Thursday, November 18, 2010

William Tell

"I say not but that he deserved death," replied the Landamman; "but for your own sake and for ours, you should have forborne him till the Duke's pleasure was known."


"What tell you us of the Duke?" answered Laurenz Neipperg, the same blue cavalier whom Arthur had seen at the secret rendezvous of the Balese youth, in company with Rudolph,—" Why talk you of Burgundy to us, who are none of his subjects? The Emperor, our only rightful lord, had no title to pawn the town and fortifications of La Ferette, being as it is a dependency of Bale, to the prejudice of our free city. He might have pledged the revenue indeed] and supposing him to have done so, the debt has been paid twice over by the exactions levied by yonder oppressor, who has now received his due. But pass on, Landamman of Uuterwalden. If our actions displease you, abjure them at the footstool of the Duke of Burgundy; but, in doing so, abjure the memory of William Tell, and Staufbacher, of Furst, and Melchtal, the fathers of Swiss freedom."

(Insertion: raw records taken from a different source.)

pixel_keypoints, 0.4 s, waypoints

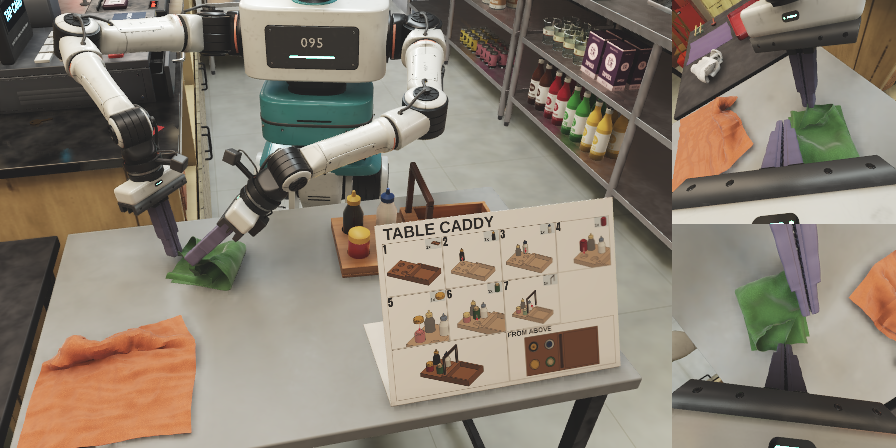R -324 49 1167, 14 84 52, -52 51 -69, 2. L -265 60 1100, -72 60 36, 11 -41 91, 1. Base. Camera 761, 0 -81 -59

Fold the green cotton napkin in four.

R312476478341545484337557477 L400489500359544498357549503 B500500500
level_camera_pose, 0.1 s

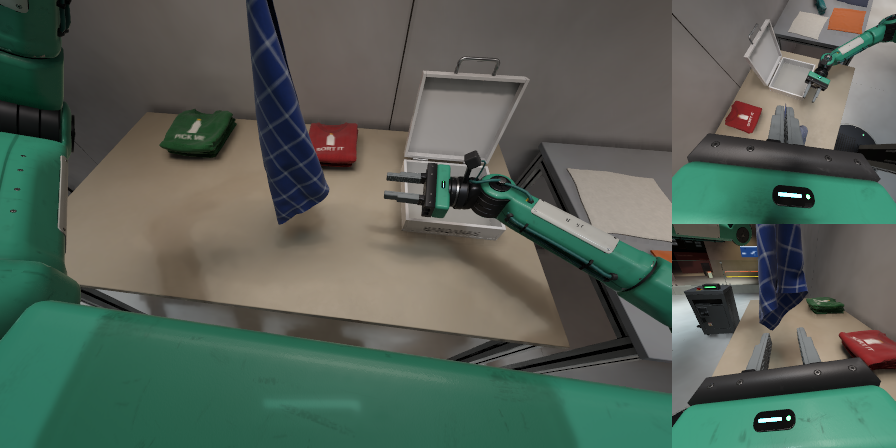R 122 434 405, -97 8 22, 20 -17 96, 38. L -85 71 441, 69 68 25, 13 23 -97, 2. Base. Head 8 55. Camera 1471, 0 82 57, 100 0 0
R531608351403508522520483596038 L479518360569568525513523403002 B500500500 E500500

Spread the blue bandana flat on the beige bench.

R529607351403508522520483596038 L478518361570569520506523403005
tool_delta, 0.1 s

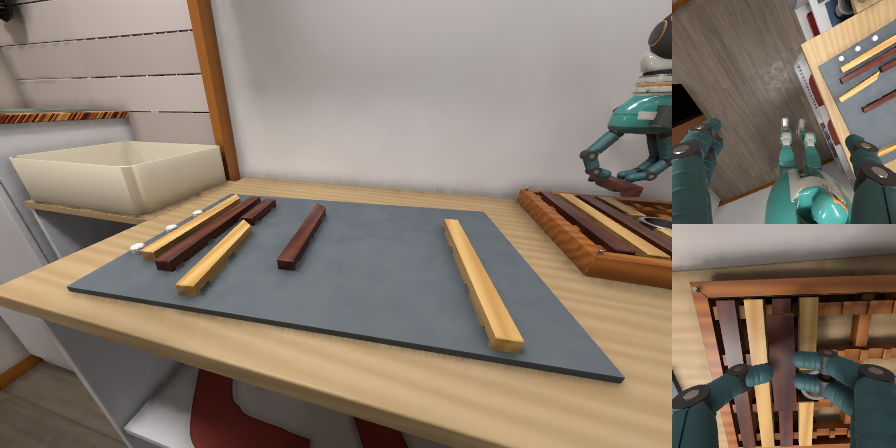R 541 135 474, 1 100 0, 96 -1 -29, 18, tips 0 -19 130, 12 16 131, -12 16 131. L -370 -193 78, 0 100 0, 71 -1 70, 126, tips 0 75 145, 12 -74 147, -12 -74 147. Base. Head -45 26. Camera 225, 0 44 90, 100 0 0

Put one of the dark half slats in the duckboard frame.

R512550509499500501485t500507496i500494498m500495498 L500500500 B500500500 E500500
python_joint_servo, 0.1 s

" You speak truth," said the Landamman; " but it is in an ill-chosen and unhappy time. Patience would have remedied your evils, which none felt more deeply, or would have redressed more willingly, than I. But O, imprudent young man, you have thrown aside the modesty of your age, and the subjection you owe to your elders. William Tell and his brethren were men of years and judgment, husbands and fathers, having a right to be heard in council, and to be foremost in action. Enough —I leave it with the fathers and senators of your own city, to acknowledge or to reprove your actions. —But you, my friends,—you, Banneret of Berne,— you, Rudolph,—above all, you, Nicholas Bonstetten, my comrade and my friend, why did you not take this miserable man under your protection? The action would have shown Burgundy, that we were slandered by those who have declared us desirous of seeking a quarrel with him, or of inciting his subjects to revolt. Now, all these prejudices will be confirmed in the minds of men, naturally more tenacious of evil impressions than of those which are favourable."
 
The Swiss set "Anne of Geierstein" is an appropriate place for Walter Scott to bring in Swiss patriot William Tell.  November 18, 1307, is considered the date when he famously sent an arrow through an apple sitting atop his son's head.